Because I don’t want you running to someone in the middle of pain and throw The pain of suffering proves the goodness of God and the greatness of his purpose in their face. You don’t need to say “But God massages the undeniably good out of the unbelievably bad!” to them TODAY. They need your PRESENCE, not your PONTIFICATION. If they ask, you can share. Don’t volunteer. Difficulties DO lead to discovery and this message is less for you to go yak it to another and more for making sense of your own aftermath of suffering as well as prepare others for you who may have a difficulty ahead of you. It’s also to help you in answering the “sophisticated” doubters in your life. The pain of suffering proves the goodness of God and the greatness of his purpose.

And just in case, I’m not sure you realize how different the Christian approach to pain and suffering is from other beliefs systems and religions. In Hinduism, for example, suffering is DESERVED – it’s the unbreakable law of karma.

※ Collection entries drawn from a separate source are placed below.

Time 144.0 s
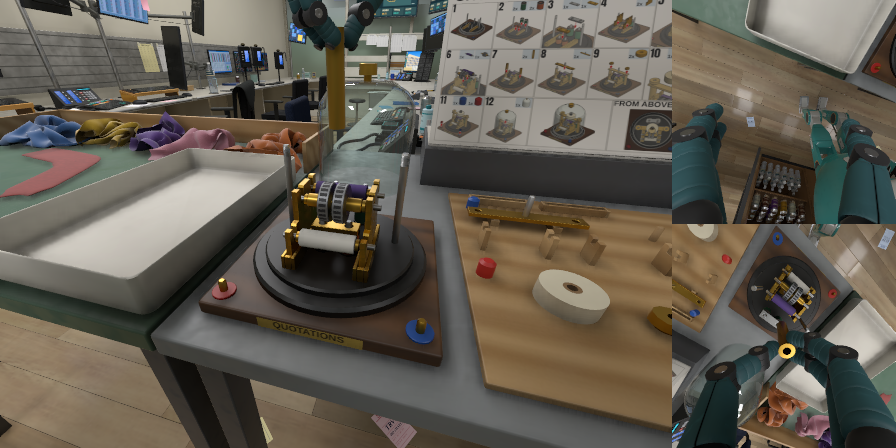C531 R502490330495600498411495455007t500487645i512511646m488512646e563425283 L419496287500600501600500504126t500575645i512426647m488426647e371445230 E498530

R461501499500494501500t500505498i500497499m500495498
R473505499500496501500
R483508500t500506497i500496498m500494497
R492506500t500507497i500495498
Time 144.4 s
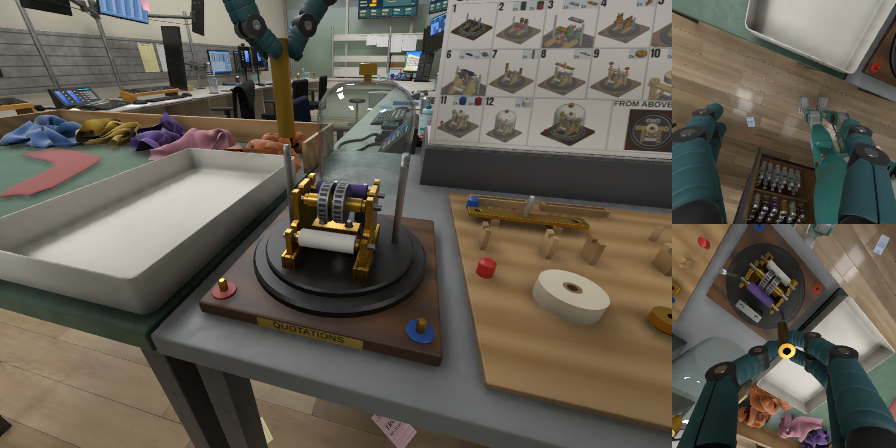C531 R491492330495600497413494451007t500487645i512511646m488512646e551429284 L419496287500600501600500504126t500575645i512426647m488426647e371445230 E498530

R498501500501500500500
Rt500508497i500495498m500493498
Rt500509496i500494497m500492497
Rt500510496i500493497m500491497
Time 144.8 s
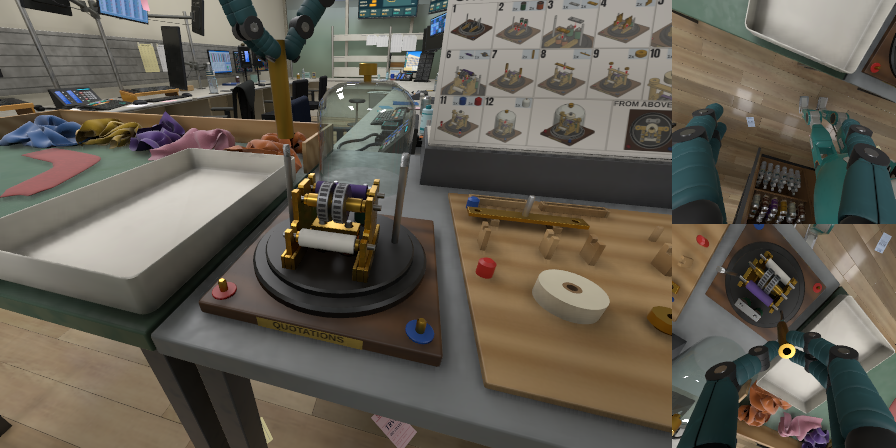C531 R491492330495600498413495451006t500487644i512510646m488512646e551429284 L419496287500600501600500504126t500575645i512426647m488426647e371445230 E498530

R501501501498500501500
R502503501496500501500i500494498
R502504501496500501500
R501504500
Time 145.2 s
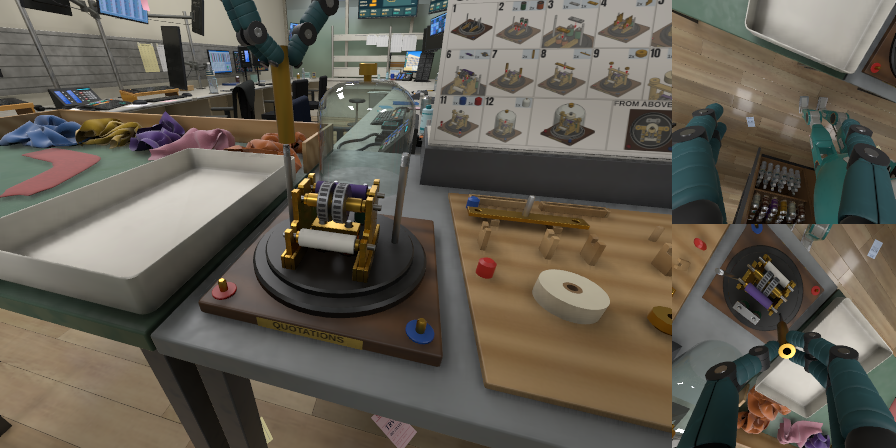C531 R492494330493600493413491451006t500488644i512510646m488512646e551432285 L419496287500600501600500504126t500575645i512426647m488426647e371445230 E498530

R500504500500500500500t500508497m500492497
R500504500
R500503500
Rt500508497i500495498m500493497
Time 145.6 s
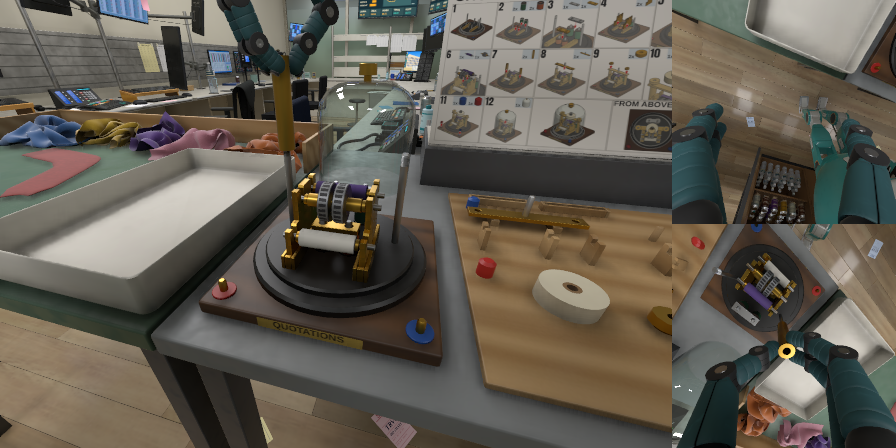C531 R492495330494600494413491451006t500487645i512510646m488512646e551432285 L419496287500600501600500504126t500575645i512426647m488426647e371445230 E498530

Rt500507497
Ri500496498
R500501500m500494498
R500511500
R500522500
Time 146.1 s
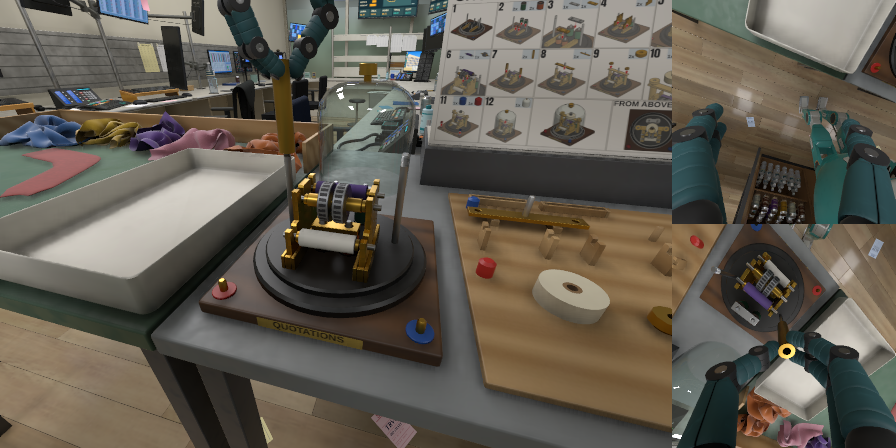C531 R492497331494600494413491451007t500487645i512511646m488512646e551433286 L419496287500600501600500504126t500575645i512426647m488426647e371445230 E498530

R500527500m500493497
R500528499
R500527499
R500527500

In Buddhism, suffering is an ILLUSION, it’s not real. In atheism, suffering is ABSURD – and all of life is as well. In New Age, suffering is only IN YOUR MIND. No, no, no. We in Xnty acknowledge that suffering is often unfair, it is very, very real, but that on a much deeper level it often (not always and not in a one-to-one ratio) has a deeper purpose and meaning.

But more than that, there’s Jesus. What does he do with suffering? Oh man. This is not an abstract, hypothetical conversation for Jesus. He doesn’t shy away from suffering, nor does he explain it away. Instead he looks it right in the eye, confronts it, goes through it, and uses it to do a different, greater good than would have been possible without it. He turns the supreme act of evil – when the creation kills its own creator! – into the eternal act of love. In his hands (and his feet and his side!) suffering becomes salvation. We don’t have a philosophical god, discussing the merits of suffering in an ivory tower; we have an historical one who went through what we’re talking about, all so that we might savor him forever.

And that, that, is the best answer to the most impossible problem God ever thunk up. The pain of suffering proves the goodness of God and the greatness of his purpose.